Что же касается отношения к иностранцам и иностранным культурам, то его нельзя определить однозначно — снова имеем дело с русским максимализмом. Острый национализм, временами довольно агрессивный, граничит с преклонением перед более развитыми чужими культурами и слепым заимствованием. Трудно сказать, является ли средний русский патриотом. Наверное, да, и винить нас в этом нельзя. Слепо любить Россию, наверно, может только тот, кому не довелось побывать за её пределами и пожить красивой, спокойной, цивилизованной жизнью. Русские по отношению к иностранцам довольно дружелюбны. За границей русские чувствуют себя превосходно — ещё бы, тот, кто родился и вырос в России, тот прошёл боевое крещение.
* * *
Вот уже сутки я еду по России, такой неожиданно чужой и убогой. Когда самолёт шёл на посадку, я надеялась с глотком русского воздуха испытать чувство, сродное ностальгии (хотя за последние четыре месяца оно меня посещало разве что в виде тоски по московской колбасе). Но всё, что я испытала — это удивление, смешанное с чувством разочарования, грусти и лёгкого негодования. После шумного Китая, где не сыщешь ни одного безлюдного места и где по вечерам всюду горят огни, Россия показалась странно пустой и унылой. Правда, приятно оказалось увидеть русские лица, красоту которых я, наконец, оценила. Но на лицах этих красивых людей преобладают мрачные, задумчивые, усталые выражения. Когда же они смеются или весело беседуют с друзьями, в их голосе слышится самоуверенность, назидательность, агрессивная ирония. Многие люди выглядят раздражёнными, уставшими, напряжёнными.

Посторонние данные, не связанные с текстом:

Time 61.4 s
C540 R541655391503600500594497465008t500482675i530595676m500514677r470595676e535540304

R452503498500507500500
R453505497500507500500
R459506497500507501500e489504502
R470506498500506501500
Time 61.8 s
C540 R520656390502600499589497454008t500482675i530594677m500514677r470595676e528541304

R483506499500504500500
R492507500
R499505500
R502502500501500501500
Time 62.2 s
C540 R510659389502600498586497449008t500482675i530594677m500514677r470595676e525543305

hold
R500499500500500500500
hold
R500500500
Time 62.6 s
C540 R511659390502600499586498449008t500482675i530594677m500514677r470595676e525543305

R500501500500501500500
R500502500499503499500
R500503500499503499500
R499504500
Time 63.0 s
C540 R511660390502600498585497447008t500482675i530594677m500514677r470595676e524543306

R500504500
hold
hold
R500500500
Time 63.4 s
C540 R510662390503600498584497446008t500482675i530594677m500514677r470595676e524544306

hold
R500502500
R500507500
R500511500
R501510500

На китайских вокзалах, как правило, нет свободных мест. В залах ожидания много стоящих людей, некоторые сидят на полу, подстелив газету, а порой истощённые китайцы спят, растянувшись на грязном полу, ничего под себя не подстелив. Жалкое зрелище? Гораздо более жалким показалось мне увиденное в России. В пустом зале ожидания не оказалось никого, кроме нас. Только сердитые милиционеры вывели из зала какого-то заблудившегося алкоголика. Помещение освещено тусклым мерцающим светом. Красивый мойщик с мрачно-сосредоточенным выражением лица возит по полу жужжащую поломоечную машину. После густонаселённого, приветливого, шумного, переливающегося разноцветными огнями Китая, это зрелище показалось мне почти гротескным.

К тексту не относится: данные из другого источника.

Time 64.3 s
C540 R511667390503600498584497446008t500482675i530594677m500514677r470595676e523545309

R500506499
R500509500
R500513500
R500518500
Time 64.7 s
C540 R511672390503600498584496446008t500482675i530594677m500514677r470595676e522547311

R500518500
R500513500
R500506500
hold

Сев в поезд в Иркутске, в первые же пять минут я познакомилась с русской женщиной, которая угостила меня красноярской ветчиной (в первый раз после возвращения на родину я испытала блаженство) и поведала мне свою судьбу — как отец-алкоголик умер, когда она была ещё маленькой девочкой, как тяжело ей жилось с матерью и сестрой. Ничего особенного, обыкновенная русская история.

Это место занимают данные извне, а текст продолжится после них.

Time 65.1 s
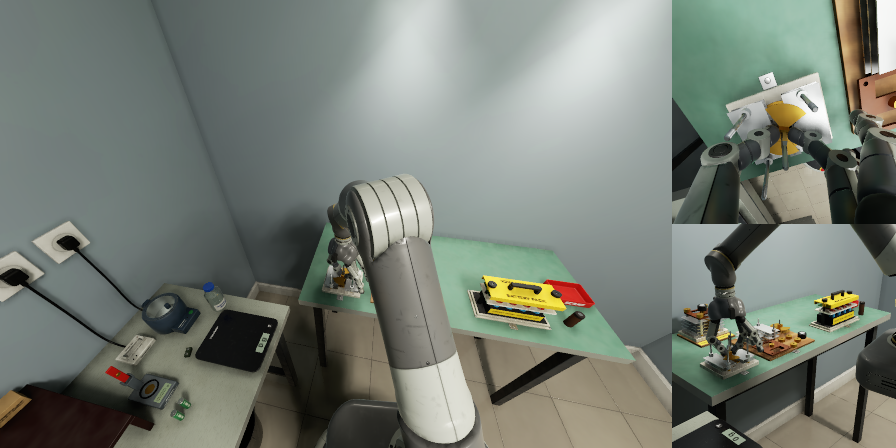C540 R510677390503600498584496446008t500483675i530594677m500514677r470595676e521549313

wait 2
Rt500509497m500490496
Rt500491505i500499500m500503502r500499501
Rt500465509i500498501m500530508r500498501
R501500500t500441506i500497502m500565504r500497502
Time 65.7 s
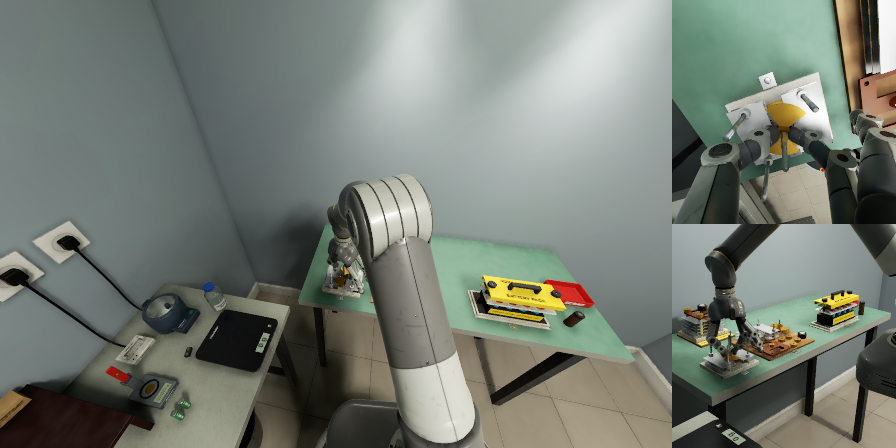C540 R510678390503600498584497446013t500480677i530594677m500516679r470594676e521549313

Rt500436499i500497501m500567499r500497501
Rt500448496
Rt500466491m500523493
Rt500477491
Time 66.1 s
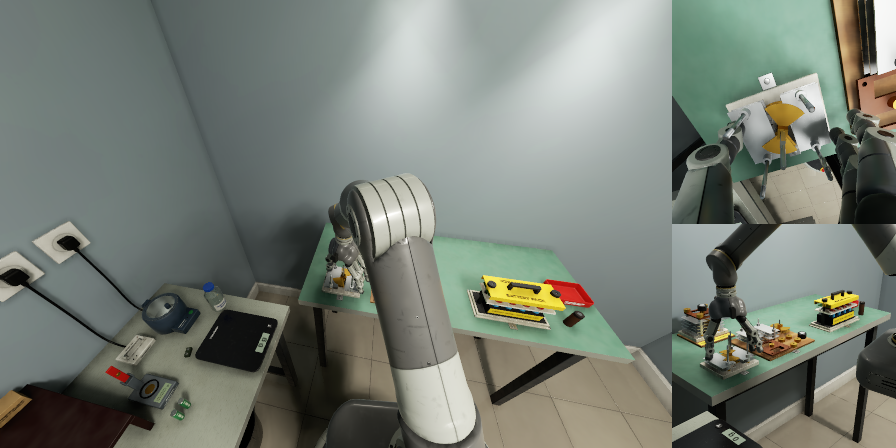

Я еду в купе вместе с двумя знакомыми китайцами и в знак протеста перед возвращением на родину продолжаю говорить в основном по-китайски. За окном мелькают родные леса и поля, и, привыкшая к многолюдным улицам Китая, я спрашиваю себя в недоумении: “Куда девались люди?” Временами мы проезжаем мелкие посёлки, деревни и городки. Тогда нам приходится наблюдать заржавелые гаражи, покосившиеся избы из полусгнившего дерева, трубы, железные баки. Нет ничего скучнее русской провинции. Чтобы любить такую родину, нужно обладать сверхъестественным оптимизмом и бодростью. Как раз этого мне сейчас недостаёт. Отчаяние и скука.